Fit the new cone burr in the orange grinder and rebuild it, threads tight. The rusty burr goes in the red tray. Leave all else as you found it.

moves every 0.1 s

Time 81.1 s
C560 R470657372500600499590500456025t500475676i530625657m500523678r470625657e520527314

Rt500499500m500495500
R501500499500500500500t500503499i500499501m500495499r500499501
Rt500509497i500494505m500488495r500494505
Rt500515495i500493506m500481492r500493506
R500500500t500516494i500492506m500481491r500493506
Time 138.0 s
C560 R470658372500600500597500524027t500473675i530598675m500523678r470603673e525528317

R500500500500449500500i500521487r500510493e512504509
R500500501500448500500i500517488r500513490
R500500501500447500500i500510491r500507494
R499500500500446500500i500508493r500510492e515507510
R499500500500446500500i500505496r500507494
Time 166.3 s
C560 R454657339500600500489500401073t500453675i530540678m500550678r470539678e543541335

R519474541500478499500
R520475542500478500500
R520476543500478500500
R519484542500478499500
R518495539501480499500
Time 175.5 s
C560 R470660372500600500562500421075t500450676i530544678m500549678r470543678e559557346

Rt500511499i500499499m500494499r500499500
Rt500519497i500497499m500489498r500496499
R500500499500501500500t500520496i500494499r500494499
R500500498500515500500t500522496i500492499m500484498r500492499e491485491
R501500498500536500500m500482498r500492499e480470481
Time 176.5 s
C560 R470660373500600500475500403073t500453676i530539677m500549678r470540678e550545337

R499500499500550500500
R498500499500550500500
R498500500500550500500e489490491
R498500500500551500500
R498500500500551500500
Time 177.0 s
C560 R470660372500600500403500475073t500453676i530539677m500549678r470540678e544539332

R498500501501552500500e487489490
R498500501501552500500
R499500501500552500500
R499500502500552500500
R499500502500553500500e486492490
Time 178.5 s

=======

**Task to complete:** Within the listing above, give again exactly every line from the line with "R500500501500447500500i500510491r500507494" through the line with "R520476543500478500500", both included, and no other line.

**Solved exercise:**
R500500501500447500500i500510491r500507494
R499500500500446500500i500508493r500510492e515507510
R499500500500446500500i500505496r500507494
Time 166.3 s
C560 R454657339500600500489500401073t500453675i530540678m500550678r470539678e543541335

R519474541500478499500
R520475542500478500500
R520476543500478500500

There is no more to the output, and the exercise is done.